Of the those venues, five to 10 requests are filed for the stadium club alone, according to Arneson. The club is a 6,500-square foot space that can hold up to 300 people.
Arneson said Greek organizations file the most requests because the number of members they have means they need larger rooms for meetings and holding events.
He also said student leaders of student organizations typically know they have access to athletic venues but he isn’t sure if that information trickles down to their other members.
Arneson approves applications after the SGC-MMC president approves, and the Campus Life director at Biscayne Bay Campus, Craig Cunningham, approves after the SGC-BBC president approves. He added that so far he’s always agreed with the SGC-MMC president.
“Space is a premium on this campus and whatever I can do to get students space, I’ll do it,” Arneson said.
The agreement also directly applies to the University’s various intramural programs. It is written in the agreement the head football coach, Mario Cristobal, will approve making the field available to intramural teams for their playoff and championship games.
However, Recreation Services, the department which manages intramural teams, has decided to not use one of the facilities guaranteed in the agreement.
“Because of availability, we wouldn’t be able to use the stadium,” said Rob Frye, director of Recreation Services.
Frye said they’ve made this decision because the University’s football team practices during the day and intramural championship games for flag football take place at night. If intramurals were to hold their post-season games at the stadium, Athletics would charge them for using the stadium lights.
Hardin, the person within Athletics who approves requests for athletic venues, said any charge Athletics places on student organizations and departments are done to cover overtime employees and equipment used after hours of operation.
“If an event occurs during the day then we don’t charge,” Hardin said in an interview with Student Media.
For example, Recreation Services would face a charge of $250 per hour for using the lights, according to Hardin.
Requests to use the stadium field must be placed 30 days in advance for review and approval, using the field must not interfere with the football program’s yearly operations: recruiting, training camp and mid-season training, regular season games, pro day, etc.
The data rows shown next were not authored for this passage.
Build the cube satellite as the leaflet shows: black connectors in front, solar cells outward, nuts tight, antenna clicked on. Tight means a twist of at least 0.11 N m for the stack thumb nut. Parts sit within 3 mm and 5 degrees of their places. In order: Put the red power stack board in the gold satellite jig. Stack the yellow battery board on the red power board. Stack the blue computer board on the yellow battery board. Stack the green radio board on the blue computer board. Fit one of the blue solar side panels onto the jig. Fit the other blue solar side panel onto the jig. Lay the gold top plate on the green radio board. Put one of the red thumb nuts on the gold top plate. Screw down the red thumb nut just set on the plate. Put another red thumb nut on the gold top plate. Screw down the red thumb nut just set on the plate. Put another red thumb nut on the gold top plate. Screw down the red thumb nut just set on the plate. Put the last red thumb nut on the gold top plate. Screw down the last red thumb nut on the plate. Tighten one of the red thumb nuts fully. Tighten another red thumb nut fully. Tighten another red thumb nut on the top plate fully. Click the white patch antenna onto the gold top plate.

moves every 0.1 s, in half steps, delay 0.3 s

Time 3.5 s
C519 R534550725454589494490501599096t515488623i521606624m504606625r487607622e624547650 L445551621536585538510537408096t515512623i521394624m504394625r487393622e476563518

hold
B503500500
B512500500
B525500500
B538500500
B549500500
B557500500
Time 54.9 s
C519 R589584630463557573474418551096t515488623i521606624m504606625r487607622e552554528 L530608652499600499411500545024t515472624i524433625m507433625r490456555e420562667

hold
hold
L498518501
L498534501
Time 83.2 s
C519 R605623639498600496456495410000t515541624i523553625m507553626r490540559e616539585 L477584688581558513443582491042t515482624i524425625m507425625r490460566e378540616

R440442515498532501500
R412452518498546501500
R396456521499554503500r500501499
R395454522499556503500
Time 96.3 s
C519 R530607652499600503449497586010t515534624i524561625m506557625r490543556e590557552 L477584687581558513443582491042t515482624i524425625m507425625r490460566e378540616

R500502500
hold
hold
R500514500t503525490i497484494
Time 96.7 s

While the agreement was signed and has been in effect for more than a year, neither Recreation Services nor their intramural teams knew they could use the stadium.
“I was there during the vote and it was mentioned this could be a possibility, but nothing officially came to me,” Frye said.
Peter Perez, junior and member of the Pi Kappa Alpha intramural football team, said he never knew.
“I figured … intramurals were meant to be kept in the intramural fields,” Perez said. “No one has ever made that common knowledge. That gives us more of a reason to want to make the playoffs. A chance to play in a college stadium for the big cup isn’t something we’d want to pass up.”
Perez’s teammates, senior Santiago Figueroa and junior German Quesada, both had no idea and think using athletic venues would be a positive for the University.
“I don’t think anyone knew, but I’m sure we’d jump on the first chance to play a football game in the cage, a soccer game in the official pitch, a basketball game in the arena,” Figueroa said.
“If there’s a chance of playing in any of these arenas it should be taken advantage of being that it would attract a larger audience to these events,” Quesada said.